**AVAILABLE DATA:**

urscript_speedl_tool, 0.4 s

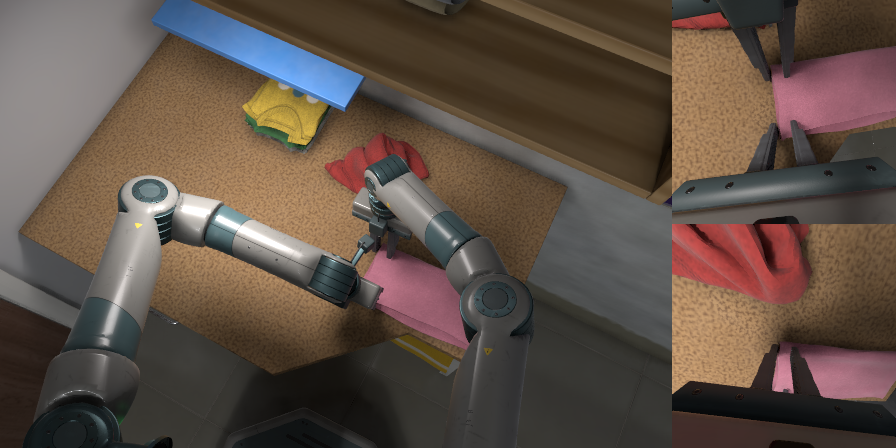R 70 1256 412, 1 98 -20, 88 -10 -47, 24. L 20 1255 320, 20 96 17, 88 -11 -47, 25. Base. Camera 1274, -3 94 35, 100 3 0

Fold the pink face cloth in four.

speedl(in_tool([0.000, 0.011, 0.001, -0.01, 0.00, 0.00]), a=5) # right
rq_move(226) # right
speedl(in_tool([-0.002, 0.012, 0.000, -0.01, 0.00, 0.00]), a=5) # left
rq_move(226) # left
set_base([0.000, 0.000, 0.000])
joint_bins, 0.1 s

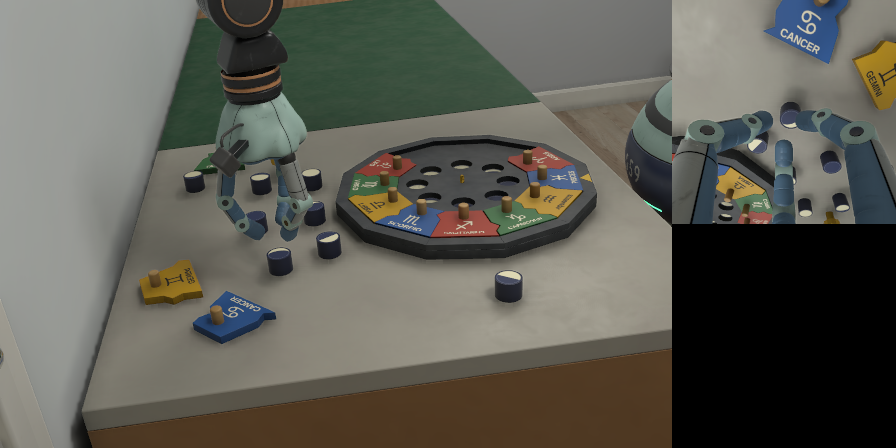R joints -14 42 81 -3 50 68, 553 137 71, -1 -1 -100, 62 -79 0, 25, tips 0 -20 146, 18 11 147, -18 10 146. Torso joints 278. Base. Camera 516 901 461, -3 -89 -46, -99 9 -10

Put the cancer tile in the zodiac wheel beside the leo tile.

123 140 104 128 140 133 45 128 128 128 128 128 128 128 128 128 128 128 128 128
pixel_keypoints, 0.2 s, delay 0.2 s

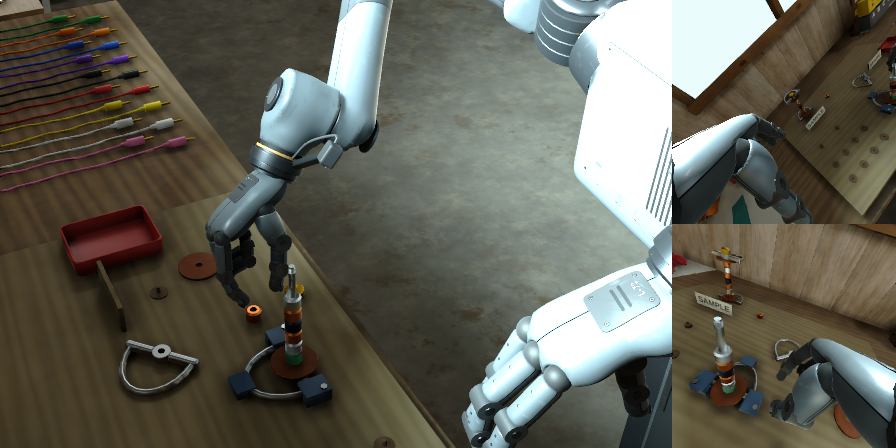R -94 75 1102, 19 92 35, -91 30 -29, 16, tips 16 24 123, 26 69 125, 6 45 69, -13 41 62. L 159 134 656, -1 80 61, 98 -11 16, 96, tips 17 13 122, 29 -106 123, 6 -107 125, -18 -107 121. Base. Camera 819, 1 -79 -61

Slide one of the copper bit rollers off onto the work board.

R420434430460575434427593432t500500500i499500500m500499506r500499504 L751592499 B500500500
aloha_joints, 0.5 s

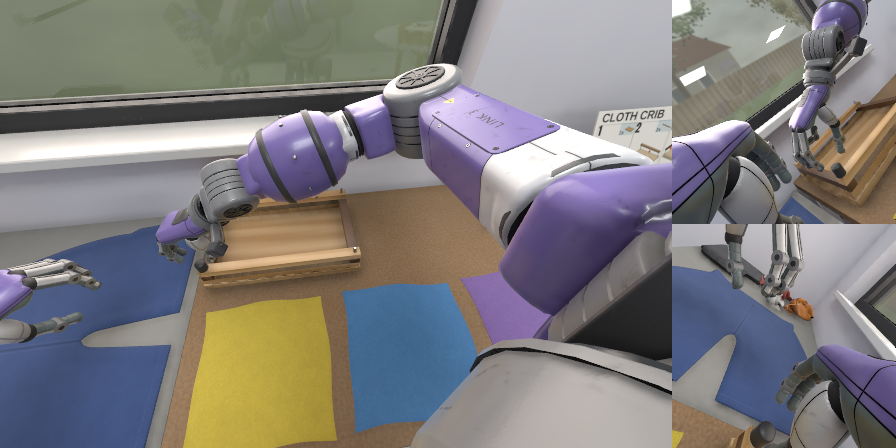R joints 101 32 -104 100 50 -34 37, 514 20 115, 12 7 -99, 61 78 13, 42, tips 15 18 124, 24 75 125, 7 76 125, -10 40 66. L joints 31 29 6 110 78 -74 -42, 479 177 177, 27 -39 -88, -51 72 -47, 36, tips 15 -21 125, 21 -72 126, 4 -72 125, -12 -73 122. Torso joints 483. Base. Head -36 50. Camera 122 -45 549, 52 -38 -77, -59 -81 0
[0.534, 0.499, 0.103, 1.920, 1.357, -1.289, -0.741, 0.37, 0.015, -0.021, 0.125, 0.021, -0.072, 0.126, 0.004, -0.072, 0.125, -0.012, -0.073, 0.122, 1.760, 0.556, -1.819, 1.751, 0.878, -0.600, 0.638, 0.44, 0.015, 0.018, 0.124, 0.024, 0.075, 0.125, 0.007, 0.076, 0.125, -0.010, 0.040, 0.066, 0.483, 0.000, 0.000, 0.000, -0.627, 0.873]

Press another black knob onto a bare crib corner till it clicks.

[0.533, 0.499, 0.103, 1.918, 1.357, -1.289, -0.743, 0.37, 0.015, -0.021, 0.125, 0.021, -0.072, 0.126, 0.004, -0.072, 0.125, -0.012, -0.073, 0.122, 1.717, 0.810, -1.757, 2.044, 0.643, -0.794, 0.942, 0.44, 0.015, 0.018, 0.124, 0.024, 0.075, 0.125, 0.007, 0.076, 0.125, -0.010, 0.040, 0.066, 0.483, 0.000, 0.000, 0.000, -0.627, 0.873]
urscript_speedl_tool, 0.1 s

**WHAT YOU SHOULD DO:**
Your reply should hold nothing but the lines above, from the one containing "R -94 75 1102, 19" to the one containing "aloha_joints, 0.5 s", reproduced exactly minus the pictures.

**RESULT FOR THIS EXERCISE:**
R -94 75 1102, 19 92 35, -91 30 -29, 16, tips 16 24 123, 26 69 125, 6 45 69, -13 41 62. L 159 134 656, -1 80 61, 98 -11 16, 96, tips 17 13 122, 29 -106 123, 6 -107 125, -18 -107 121. Base. Camera 819, 1 -79 -61

Slide one of the copper bit rollers off onto the work board.

R420434430460575434427593432t500500500i499500500m500499506r500499504 L751592499 B500500500
aloha_joints, 0.5 s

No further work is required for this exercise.